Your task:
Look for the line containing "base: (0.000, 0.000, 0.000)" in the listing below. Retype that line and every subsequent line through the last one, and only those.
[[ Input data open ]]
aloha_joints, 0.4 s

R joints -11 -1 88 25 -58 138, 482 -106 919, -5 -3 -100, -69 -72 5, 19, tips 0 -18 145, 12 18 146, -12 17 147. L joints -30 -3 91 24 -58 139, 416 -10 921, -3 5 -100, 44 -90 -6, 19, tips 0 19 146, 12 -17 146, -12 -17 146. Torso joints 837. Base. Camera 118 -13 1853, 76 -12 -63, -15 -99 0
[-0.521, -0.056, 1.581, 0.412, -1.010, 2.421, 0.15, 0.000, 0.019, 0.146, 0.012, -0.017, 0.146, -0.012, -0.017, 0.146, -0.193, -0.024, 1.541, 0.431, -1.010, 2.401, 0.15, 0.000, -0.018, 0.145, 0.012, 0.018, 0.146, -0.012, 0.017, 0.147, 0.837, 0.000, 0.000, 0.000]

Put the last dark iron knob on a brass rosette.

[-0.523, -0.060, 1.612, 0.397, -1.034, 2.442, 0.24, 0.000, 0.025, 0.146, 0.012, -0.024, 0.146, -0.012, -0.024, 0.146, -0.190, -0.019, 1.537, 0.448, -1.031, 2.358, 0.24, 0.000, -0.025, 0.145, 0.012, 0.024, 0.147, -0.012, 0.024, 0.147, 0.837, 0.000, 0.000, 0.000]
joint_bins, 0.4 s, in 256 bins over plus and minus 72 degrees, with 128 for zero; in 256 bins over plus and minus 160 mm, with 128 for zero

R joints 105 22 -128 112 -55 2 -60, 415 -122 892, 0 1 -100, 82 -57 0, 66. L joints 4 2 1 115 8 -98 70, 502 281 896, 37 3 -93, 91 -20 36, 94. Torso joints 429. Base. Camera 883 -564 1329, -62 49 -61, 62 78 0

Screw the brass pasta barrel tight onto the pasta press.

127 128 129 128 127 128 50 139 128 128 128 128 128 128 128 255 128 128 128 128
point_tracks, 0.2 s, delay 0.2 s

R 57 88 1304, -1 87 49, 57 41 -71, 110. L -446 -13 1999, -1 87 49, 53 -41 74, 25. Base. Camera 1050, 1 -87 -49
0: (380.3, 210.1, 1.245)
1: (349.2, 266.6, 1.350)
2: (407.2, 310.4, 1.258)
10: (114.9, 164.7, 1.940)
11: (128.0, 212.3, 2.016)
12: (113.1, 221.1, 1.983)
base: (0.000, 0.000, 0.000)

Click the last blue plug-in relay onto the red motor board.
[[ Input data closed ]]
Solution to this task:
base: (0.000, 0.000, 0.000)

Click the last blue plug-in relay onto the red motor board.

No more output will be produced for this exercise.